Filtered similarity search (combine with Neo4j result set)
SELECT paper_id, title, 1 - (abstract_embedding <=> $query_embedding::vector) AS similarity FROM paper_embeddings WHERE paper_id = ANY($allowed_ids) -- pass Neo4j result IDs as array ORDER BY abstract_embedding <=> $query_embedding::vector LIMIT 10;
Combining Neo4j and pgvector
The most powerful queries combine both:
- Run a Cypher query to get a filtered set of paper IDs (e.g. papers with tag X and > 50 citations)

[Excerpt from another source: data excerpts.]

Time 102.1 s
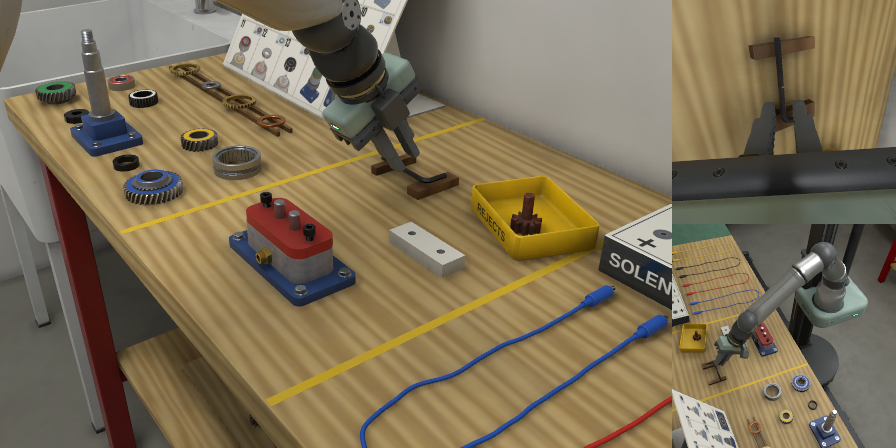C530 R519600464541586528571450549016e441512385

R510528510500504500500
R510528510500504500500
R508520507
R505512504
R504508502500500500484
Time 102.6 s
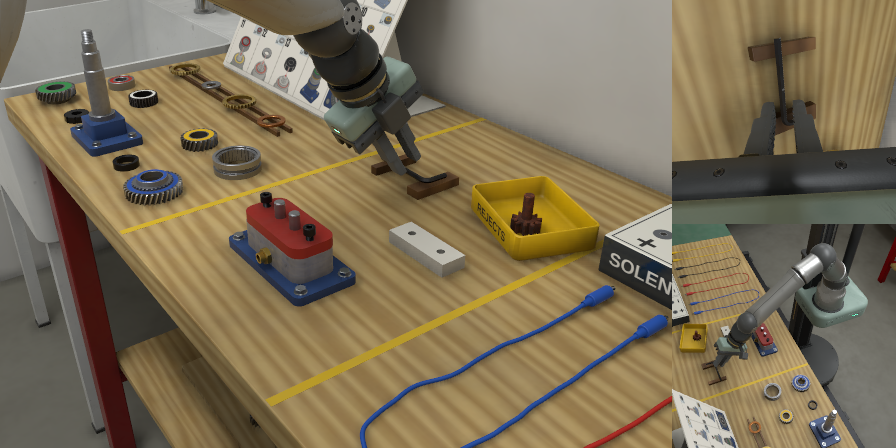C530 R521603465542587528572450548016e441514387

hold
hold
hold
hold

- Pass those IDs to pgvector as
$allowed_ids - Rank by semantic similarity to the user's question within that filtered set
This gives: "papers semantically similar to my question, but only within the subset that also match structural criteria."
When NOT to apply this skill
If you are writing papers to the graph, use the patterns in
knowledge-graph-builder. If you are designing the catalog output, use catalog-formatting. If you are searching for new papers from external sources, use search-strategy.